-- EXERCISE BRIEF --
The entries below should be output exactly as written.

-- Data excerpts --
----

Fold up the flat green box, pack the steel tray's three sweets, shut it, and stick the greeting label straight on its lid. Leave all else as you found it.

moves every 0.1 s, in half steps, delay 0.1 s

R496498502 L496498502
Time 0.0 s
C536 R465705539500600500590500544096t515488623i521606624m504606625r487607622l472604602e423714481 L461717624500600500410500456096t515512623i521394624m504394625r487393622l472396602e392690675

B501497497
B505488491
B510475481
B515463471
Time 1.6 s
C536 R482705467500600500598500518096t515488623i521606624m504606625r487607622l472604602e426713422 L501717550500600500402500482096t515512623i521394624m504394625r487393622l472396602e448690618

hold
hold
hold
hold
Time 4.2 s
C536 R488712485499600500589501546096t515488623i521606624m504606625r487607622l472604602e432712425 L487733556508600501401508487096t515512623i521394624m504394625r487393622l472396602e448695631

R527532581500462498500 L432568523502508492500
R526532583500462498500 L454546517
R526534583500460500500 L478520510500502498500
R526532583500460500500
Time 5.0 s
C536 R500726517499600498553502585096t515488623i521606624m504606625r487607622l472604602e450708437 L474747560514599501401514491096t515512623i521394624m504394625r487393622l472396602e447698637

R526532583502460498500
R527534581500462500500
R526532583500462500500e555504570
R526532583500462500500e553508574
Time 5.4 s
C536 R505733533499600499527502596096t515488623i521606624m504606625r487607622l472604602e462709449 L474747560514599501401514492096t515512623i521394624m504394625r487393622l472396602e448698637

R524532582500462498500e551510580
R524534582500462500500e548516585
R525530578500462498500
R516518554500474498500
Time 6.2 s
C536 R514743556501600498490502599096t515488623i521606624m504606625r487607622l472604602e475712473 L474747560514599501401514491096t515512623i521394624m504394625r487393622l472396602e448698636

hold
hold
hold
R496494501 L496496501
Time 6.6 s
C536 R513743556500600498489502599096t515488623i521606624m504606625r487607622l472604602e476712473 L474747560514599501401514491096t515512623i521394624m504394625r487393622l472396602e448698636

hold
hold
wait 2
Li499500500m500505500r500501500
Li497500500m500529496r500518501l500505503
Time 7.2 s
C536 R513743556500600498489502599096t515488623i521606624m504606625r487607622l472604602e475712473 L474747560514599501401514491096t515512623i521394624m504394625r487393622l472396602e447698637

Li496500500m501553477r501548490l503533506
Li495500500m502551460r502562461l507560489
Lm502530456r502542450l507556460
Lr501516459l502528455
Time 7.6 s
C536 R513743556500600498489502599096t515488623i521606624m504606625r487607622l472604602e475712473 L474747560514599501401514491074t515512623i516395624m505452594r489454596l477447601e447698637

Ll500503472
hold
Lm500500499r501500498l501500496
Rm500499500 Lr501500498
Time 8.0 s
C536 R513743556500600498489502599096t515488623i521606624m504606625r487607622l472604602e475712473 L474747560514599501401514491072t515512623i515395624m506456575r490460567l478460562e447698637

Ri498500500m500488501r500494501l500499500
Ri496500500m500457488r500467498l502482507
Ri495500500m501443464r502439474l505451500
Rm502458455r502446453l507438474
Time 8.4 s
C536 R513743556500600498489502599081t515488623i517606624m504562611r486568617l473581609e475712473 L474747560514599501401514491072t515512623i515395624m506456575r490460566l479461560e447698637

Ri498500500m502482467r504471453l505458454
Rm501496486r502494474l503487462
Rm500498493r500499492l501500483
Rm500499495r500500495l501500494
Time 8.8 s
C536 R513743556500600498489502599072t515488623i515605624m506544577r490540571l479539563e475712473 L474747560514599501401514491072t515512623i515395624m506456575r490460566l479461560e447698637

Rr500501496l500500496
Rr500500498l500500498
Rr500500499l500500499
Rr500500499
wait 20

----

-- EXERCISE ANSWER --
Fold up the flat green box, pack the steel tray's three sweets, shut it, and stick the greeting label straight on its lid. Leave all else as you found it.

moves every 0.1 s, in half steps, delay 0.1 s

R496498502 L496498502
Time 0.0 s
C536 R465705539500600500590500544096t515488623i521606624m504606625r487607622l472604602e423714481 L461717624500600500410500456096t515512623i521394624m504394625r487393622l472396602e392690675

B501497497
B505488491
B510475481
B515463471
Time 1.6 s
C536 R482705467500600500598500518096t515488623i521606624m504606625r487607622l472604602e426713422 L501717550500600500402500482096t515512623i521394624m504394625r487393622l472396602e448690618

hold
hold
hold
hold
Time 4.2 s
C536 R488712485499600500589501546096t515488623i521606624m504606625r487607622l472604602e432712425 L487733556508600501401508487096t515512623i521394624m504394625r487393622l472396602e448695631

R527532581500462498500 L432568523502508492500
R526532583500462498500 L454546517
R526534583500460500500 L478520510500502498500
R526532583500460500500
Time 5.0 s
C536 R500726517499600498553502585096t515488623i521606624m504606625r487607622l472604602e450708437 L474747560514599501401514491096t515512623i521394624m504394625r487393622l472396602e447698637

R526532583502460498500
R527534581500462500500
R526532583500462500500e555504570
R526532583500462500500e553508574
Time 5.4 s
C536 R505733533499600499527502596096t515488623i521606624m504606625r487607622l472604602e462709449 L474747560514599501401514492096t515512623i521394624m504394625r487393622l472396602e448698637

R524532582500462498500e551510580
R524534582500462500500e548516585
R525530578500462498500
R516518554500474498500
Time 6.2 s
C536 R514743556501600498490502599096t515488623i521606624m504606625r487607622l472604602e475712473 L474747560514599501401514491096t515512623i521394624m504394625r487393622l472396602e448698636

hold
hold
hold
R496494501 L496496501
Time 6.6 s
C536 R513743556500600498489502599096t515488623i521606624m504606625r487607622l472604602e476712473 L474747560514599501401514491096t515512623i521394624m504394625r487393622l472396602e448698636

hold
hold
wait 2
Li499500500m500505500r500501500
Li497500500m500529496r500518501l500505503
Time 7.2 s
C536 R513743556500600498489502599096t515488623i521606624m504606625r487607622l472604602e475712473 L474747560514599501401514491096t515512623i521394624m504394625r487393622l472396602e447698637

Li496500500m501553477r501548490l503533506
Li495500500m502551460r502562461l507560489
Lm502530456r502542450l507556460
Lr501516459l502528455
Time 7.6 s
C536 R513743556500600498489502599096t515488623i521606624m504606625r487607622l472604602e475712473 L474747560514599501401514491074t515512623i516395624m505452594r489454596l477447601e447698637

Ll500503472
hold
Lm500500499r501500498l501500496
Rm500499500 Lr501500498
Time 8.0 s
C536 R513743556500600498489502599096t515488623i521606624m504606625r487607622l472604602e475712473 L474747560514599501401514491072t515512623i515395624m506456575r490460567l478460562e447698637

Ri498500500m500488501r500494501l500499500
Ri496500500m500457488r500467498l502482507
Ri495500500m501443464r502439474l505451500
Rm502458455r502446453l507438474
Time 8.4 s
C536 R513743556500600498489502599081t515488623i517606624m504562611r486568617l473581609e475712473 L474747560514599501401514491072t515512623i515395624m506456575r490460566l479461560e447698637

Ri498500500m502482467r504471453l505458454
Rm501496486r502494474l503487462
Rm500498493r500499492l501500483
Rm500499495r500500495l501500494
Time 8.8 s
C536 R513743556500600498489502599072t515488623i515605624m506544577r490540571l479539563e475712473 L474747560514599501401514491072t515512623i515395624m506456575r490460566l479461560e447698637

Rr500501496l500500496
Rr500500498l500500498
Rr500500499l500500499
Rr500500499
wait 20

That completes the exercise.